After a lavish shindig of rich people is wrecked by the first monster attack, “Deep Rising” narrows its focus. Femme fatale jewel thief Janssen trades flirty quips with Williams, who tries to be Han Solo but is more like Lone Star (which is totally right for this movie).
It’s Kevin J. O’Connor, though, who steals the show from the ensemble of Type A personalities with his whiny voice; Sommers gives him all the one-liners, and they always land. I also dig that he’s not a total loser; he (for some reason) has a hot girlfriend, a fellow crew member played by Una Damon.
Monsters and machine guns
The personalities in place, “Deep Rising” becomes Monsters vs. Machine Guns. In one scene, Studi’s crew unleashes a hail of bullets on an empty room just cuz they’re having fun using the weapons.
The individual tentacle monsters and the end boss are designed by “The Thing’s” Rob Bottin. While a slight knock is in order because these are 1990s CGI effects, the attacks and kills are crisply staged. A highlight comes when the team shoots up a tentacle and their partially drunk (drank? drunken? drinked? dranken?) colleague tumbles out.

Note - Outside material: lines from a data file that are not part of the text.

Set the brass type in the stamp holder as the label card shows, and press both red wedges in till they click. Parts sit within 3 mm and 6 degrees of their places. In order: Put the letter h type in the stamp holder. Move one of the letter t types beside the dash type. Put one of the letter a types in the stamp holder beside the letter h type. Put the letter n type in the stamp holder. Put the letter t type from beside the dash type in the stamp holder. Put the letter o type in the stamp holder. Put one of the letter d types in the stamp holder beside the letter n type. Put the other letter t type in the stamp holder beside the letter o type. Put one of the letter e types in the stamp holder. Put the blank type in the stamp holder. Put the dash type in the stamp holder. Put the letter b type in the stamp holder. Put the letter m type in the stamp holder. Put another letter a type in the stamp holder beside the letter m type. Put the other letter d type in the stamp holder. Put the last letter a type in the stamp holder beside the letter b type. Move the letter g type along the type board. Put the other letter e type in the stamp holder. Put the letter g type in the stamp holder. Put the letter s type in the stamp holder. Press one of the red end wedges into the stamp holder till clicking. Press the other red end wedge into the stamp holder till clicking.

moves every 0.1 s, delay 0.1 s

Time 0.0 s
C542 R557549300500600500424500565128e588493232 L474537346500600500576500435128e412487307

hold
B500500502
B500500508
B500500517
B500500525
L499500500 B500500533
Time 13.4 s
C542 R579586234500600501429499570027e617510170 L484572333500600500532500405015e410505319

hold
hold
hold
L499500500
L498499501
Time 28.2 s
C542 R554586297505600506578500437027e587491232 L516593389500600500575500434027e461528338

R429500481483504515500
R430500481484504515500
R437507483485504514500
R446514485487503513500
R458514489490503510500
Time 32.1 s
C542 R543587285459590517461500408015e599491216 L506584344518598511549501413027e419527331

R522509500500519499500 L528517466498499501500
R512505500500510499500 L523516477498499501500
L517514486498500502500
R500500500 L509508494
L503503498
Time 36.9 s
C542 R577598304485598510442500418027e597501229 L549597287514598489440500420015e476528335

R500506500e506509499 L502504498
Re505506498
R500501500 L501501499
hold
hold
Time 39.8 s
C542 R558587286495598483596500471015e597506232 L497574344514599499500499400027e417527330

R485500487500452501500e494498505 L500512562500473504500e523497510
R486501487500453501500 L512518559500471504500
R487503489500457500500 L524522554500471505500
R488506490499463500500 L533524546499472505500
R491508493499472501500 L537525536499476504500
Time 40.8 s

Oddly, that image – as well as a ship’s hold full of bloody skeletons – has a comical tinge. It’s fair to call “Deep Rising” a horror flick, but it’s not scary. It’s aimed at people who are familiar with this narrative structure but are happy to wring fun out of it rather than fear.
Tonally, there aren’t many films quite like “Deep Rising.” Sommers’ only aim is to entertain us, and because that aim is so one-dimensionally obvious, we don’t have to deal with the pseudo-smart parts of a spectacle movie. “Deep Rising” is about ridiculous monsters attacking ridiculous people with ridiculous guns. In this case, that’s enough.